Mumsnet has not checked the qualifications of anyone posting here. If you need help urgently or expert advice, please see our domestic violence webguide and/or relationships webguide. Many Mumsnetters experiencing domestic abuse have found this thread helpful: Listen up, everybody

Daughter's boyfriend

67 replies

cyclerunmum · 02/07/2014 07:59

Hi, I'm a long time lurker, but not a poster, but I need some more perspective on a problem I have please!

My DD1 is 21, just graduated (with a first) and heading towards further post grad study. She is very bright, beautiful, popular and independent, and she is the light of my life.

She has a 29 year old boyfriend who she's been with for 4 years now, coming home every fortnight from uni to see him. She spent last two summers (3 to 4 months) working away in the states just to give you an idea how much time they've spent together.

He is a local man from a very rural traditional family, and is known locally as a good guy, likes a drink/rugby etc but, and here is my problem finally, he doesn't treat my DD very well. I have ignored things as much as I can over the years, but he is not going to change and makes my DD unhappy (but she won't admit it). They never do anything together as a couple, always group activities, even holidays etc. He prioritises everything in his life ahead of DD and shows no interest in her life (I have witnessed this numerous times).

Just to give you an example or two, he promised to take her away for her 21st but it never materialised, so she never got a present.

He will not come to DD's graduation ceremony, because it will be boring. He can't see how important it is to her and us, and she has been in tears over this with him.

She bought him an expensive wallet for his birthday. When he opened it, because it didn't have the right pocket inside he threw it on the table and said he didn't want it.

I have had relative strangers from my village tell me how badly he treats her and they wouldn't want their daughter in a relationship like this.... at a social event, in front of many others and coming from a position of having close knowledge of their relationship.

Last weekend I pointed out to him that he was ignoring my DD (we were all our at an event, and he literally hadn't spoken to her all night) so of course now my DD is not speaking to me for interfering. I know I shouldn't have done, but I am biting my tongue constantly watching her being let down and it is so hard. She insists she is happy with him defends him to the end.
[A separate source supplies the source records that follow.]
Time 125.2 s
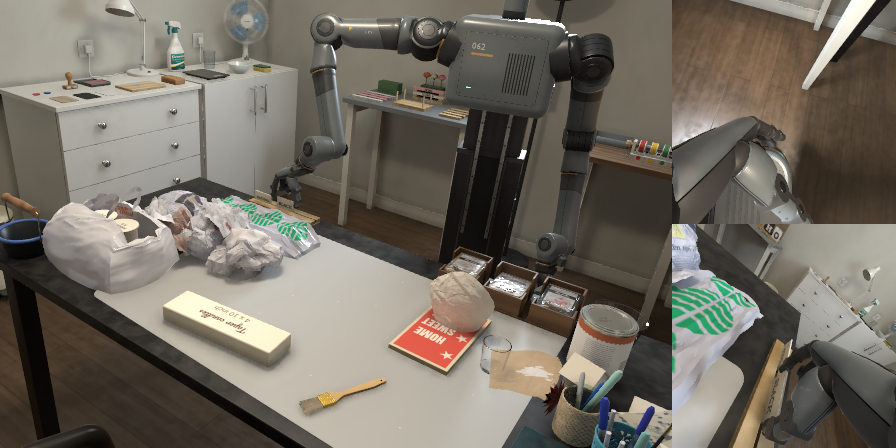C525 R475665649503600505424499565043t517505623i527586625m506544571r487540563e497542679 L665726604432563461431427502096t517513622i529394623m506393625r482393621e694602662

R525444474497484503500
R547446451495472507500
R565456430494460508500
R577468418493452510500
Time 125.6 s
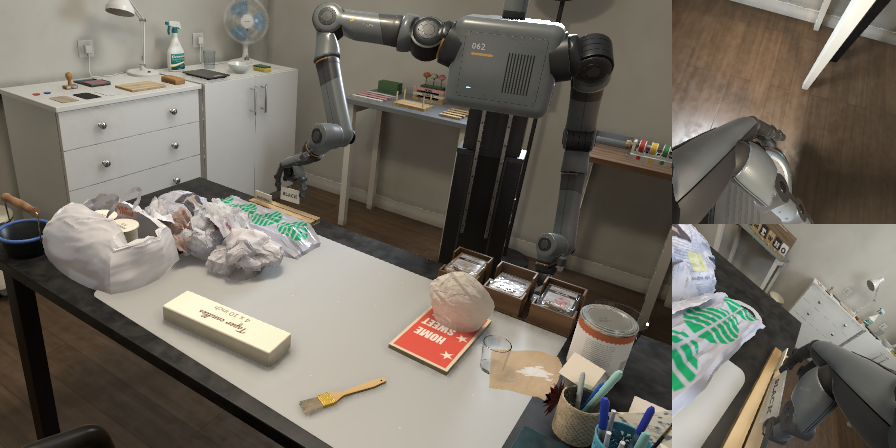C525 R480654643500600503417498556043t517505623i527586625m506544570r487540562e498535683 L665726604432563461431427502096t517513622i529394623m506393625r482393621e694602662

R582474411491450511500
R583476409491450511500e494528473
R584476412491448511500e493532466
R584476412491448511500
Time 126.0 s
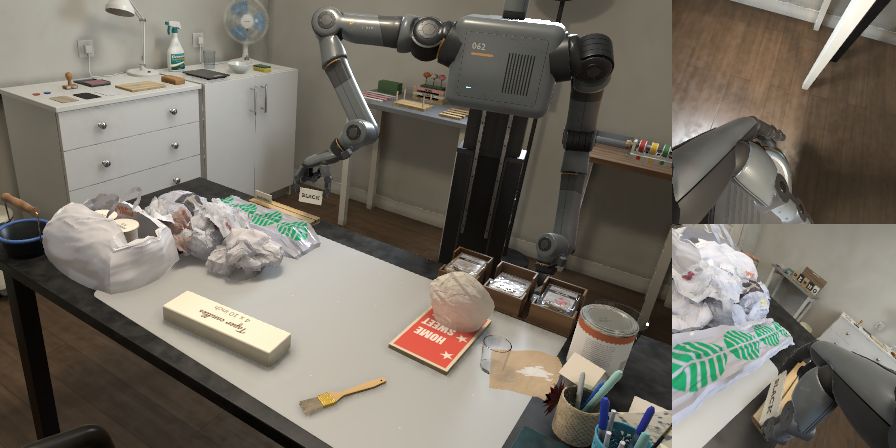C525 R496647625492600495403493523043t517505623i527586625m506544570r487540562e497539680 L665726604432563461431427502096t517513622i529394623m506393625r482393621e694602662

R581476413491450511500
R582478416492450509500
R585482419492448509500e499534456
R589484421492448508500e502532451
Sorry for the huge post, but how would you deal with it? My family and friends all see it too, but like me can't get through to her. I'm so upset that this will drive us apart, all I want is for her to be loved and treated well.

OP posts:
SavoyCabbage · 02/07/2014 08:03

What are her plans now she has graduated?
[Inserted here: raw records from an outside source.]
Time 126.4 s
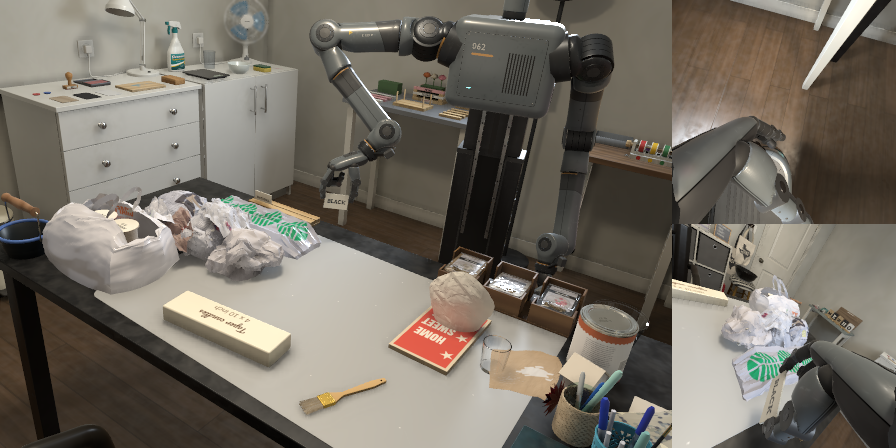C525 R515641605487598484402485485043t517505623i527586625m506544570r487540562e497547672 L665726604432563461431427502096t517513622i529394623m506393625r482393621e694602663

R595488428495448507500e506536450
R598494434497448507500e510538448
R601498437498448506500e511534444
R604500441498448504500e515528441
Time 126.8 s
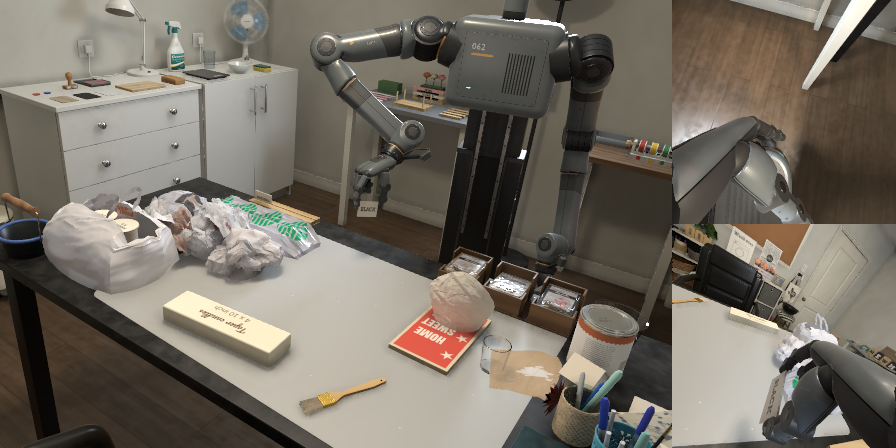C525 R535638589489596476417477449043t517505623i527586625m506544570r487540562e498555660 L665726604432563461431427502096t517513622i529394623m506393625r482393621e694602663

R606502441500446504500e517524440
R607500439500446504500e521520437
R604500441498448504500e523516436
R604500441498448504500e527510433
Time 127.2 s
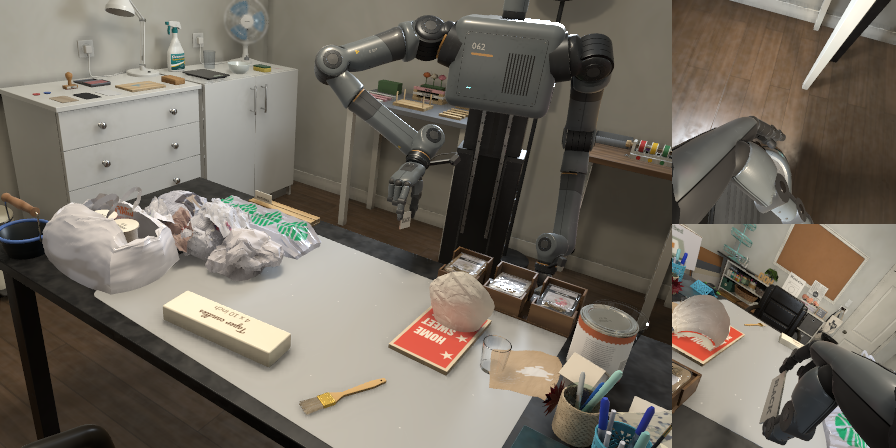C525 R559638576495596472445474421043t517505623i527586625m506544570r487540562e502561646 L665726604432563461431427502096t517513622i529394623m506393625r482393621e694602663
If he is that much of a knob I'm amazed their relationship lasted through the university years.

weatherall · 02/07/2014 08:10

I'd have had the alarm bells at the start. What

weatherall · 02/07/2014 08:11

Kind of 25yo wants to date a 17yo school girl.

She is probably scared to leave him as she knows no different.

Has she got any friends you could raise concerns with?

cyclerunmum · 02/07/2014 08:13

She is going onto study a masters which will be a 2 year very full on course, and she is going to commute from home, so won't be around very much.

I too am amazed it has lasted, we were convinced it would fizzle out as soon as she got to uni, but no.

On the surface he seems like a nice bloke, and I am sure he thinks this is perfectly normal for his ideal relationship, but not in my world, or the world my DD has been brought up in!

OP posts:
cyclerunmum · 02/07/2014 08:16

weatherall, I totally agree with you.

Most of her friends locally are his friends, and her old school/uni friends never really got to know him so may not see him as I do...

She is very good friends with his brother's girlfriend who seems to have her head screwed on, maybe I should speak to her?

OP posts:
gingercat2 · 02/07/2014 08:16

I think that if she is defending him, you need to stop trying to get through to her and focus on keeping an open trusting relationship between the two of you. That way she can come to you for help when she is ready. If you keep on at her she might hide problems from you or feel that she can't come to you for support.

CogitoErgoSometimes · 02/07/2014 08:16

They got together at 17 and 25?... Sadly, once someone is in a relationship which is controlling, bullying or abusive, there is very little you can usefully do to get them out until they are ready and specifically ask for help. There is a link on the Womens Aid Website about what not to say to a woman in an abusive relationship....here .... which you might find useful. What you said about her getting defensive when you point out his bad attitude, for example, that's in there.

What you can positively do is stay in contact. Bullies specialise in isolating their victim from friends and family so keep up the communication and be a life-line, even if you are rejected or insulted. Other than that try to boost her confidence as much as possible. Being the victim of abusive behaviour affects confidence and self-esteem. Gently encourage any ideas she has (like the USA work) to put some distance between them but avoid being pushy.

Good luck

DonkeysDontRideBicycles · 02/07/2014 08:20

Bite your tongue, don't comment on him to her or others.

I think I'd be examining my family tree looking at far away family members and overseas she might visit. But hopefully in her next phase of study she'll meet more new faces.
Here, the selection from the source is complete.